Olivier Pasquiers, photographe, membre de l'association "le bar Floréal. photographie"

Les Oubliés de guerre
Des anciens combattants marocains de l'armée française


À la guerre, toujours devant, pour la pension, toujours derrière.
N.M, ancien combattant marocain

Ils sont une trentaine d'anciens combattants marocains de l'armée française à résider dans les deux foyers SONACOTRA de Beauvais. Âgés de soixante-dix à plus de quatre-vingts ans, ils sont arrivés en France à partir de 1999. Pour la plupart, c'est la première fois qu'ils y viennent. Certains sont arrivés au cours des derniers mois.
Les raisons de leur venue tiennent en quelques chiffres, en quelques dates.
26 décembre 1959, suite à la décolonisation des pays de l'Union française, une loi gèle les pensions et retraites des anciens combattants originaires de ces pays. Ils recevront désormais une indemnité non indexable sur le coût de la vie et non réversible à leur femme ou leurs enfants. On estime à 85 000 le nombre de ces anciens combattants toujours vivants. Parmi eux : 17 000 Marocains. Pour une retraite de combattant à taux plein, un Français touche approximativement, en 2004, un minimum de 420 euros, un Sénégalais 140, un Marocain 40 euros.
Le 30 décembre 2001, sur la requête d'Amadou Diop, un ancien sergent-chef sénégalais, le Conseil d'Etat juge que cet état de fait viole la Convention européenne de sauvegarde des droits de l'homme et constitue une discrimination illégale. Une mesure a été proposée de revalorisation en fonction du coût de la vie du pays d'origine. Ce qui, pour les marocains, porterait la pension à environ 76 euros. La mesure n'a toujours pas été votée.

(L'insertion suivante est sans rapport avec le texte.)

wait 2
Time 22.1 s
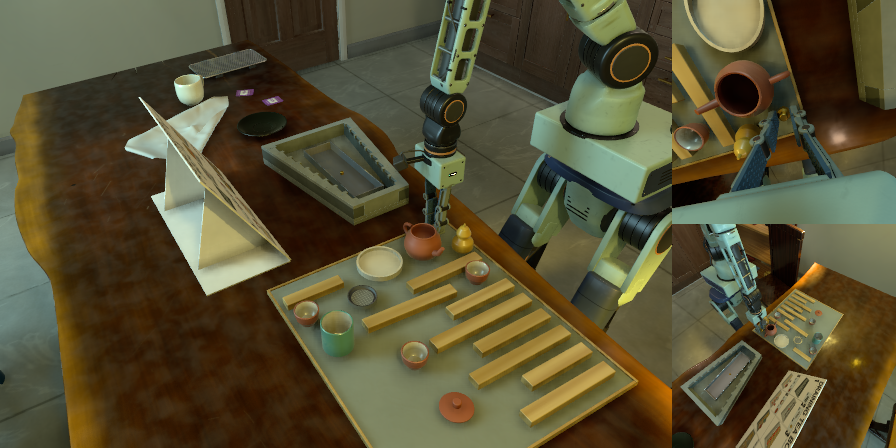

Mais depuis quelques années, par le biais d'associations ou par relations, les anciens combattants étrangers de l'armée française (surtout marocains), ont pris conscience qu'ils pouvaient profiter de certains dispositifs de la législation française.

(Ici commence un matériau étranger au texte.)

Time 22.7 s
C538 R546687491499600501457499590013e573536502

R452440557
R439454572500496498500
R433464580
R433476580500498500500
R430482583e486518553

Dès les années 60, la carte de résident de dix ans a été attribuée d'office aux détenteurs de la carte du combattant. Cela aura des conséquences lorsque, en 1989, le gouvernement Rocard créera le RMI auquel tout résident en France peut prétendre sous condition d'y avoir une adresse et de pouvoir répondre aux convocations trimestrielles. Le montant du RMI est alors d'environ 2500 F. Les premiers anciens combattants marocains arrivent à Bordeaux où se trouvent les archives militaires des unités marocaines. Pour restreindre le flux, les anciens combattants sont soumis à une obtention de visa par la voix "normale".
En 1998, la loi Chevènement, par souci d'égalité entre les anciens travailleurs français et étrangers, ouvre à ces derniers la possibilité de bénéficier du minimum vieillesse dont le montant (590 €) est largement supérieur à celui du RMI (450 €). L'attribution de cette prestation dépend d'une résidence en France d'au moins neuf mois sur douze. Malgré la difficulté croissante d'obtention des visas et les contrôles stricts des documents d'hébergement, on estime les nouvelles arrivées à environ une vingtaine par mois.
De l'ordre de cinq cents en 1996, les anciens combattants marocains résidant en France seraient aujourd'hui environ 2000. Un "dispositif d'accueil primo-arrivant" est créé qui prend en charge les nouveaux arrivants et les disperse à travers la France dans les différents foyers de la Sonacotra.
Le 13 octobre 1999, le député Claude Goasguen a déposé un projet de loi visant à "l'attribution du minimum vieillesse dans leur pays aux anciens combattants de l'Union française". Ce projet n'a jamais connu de suite.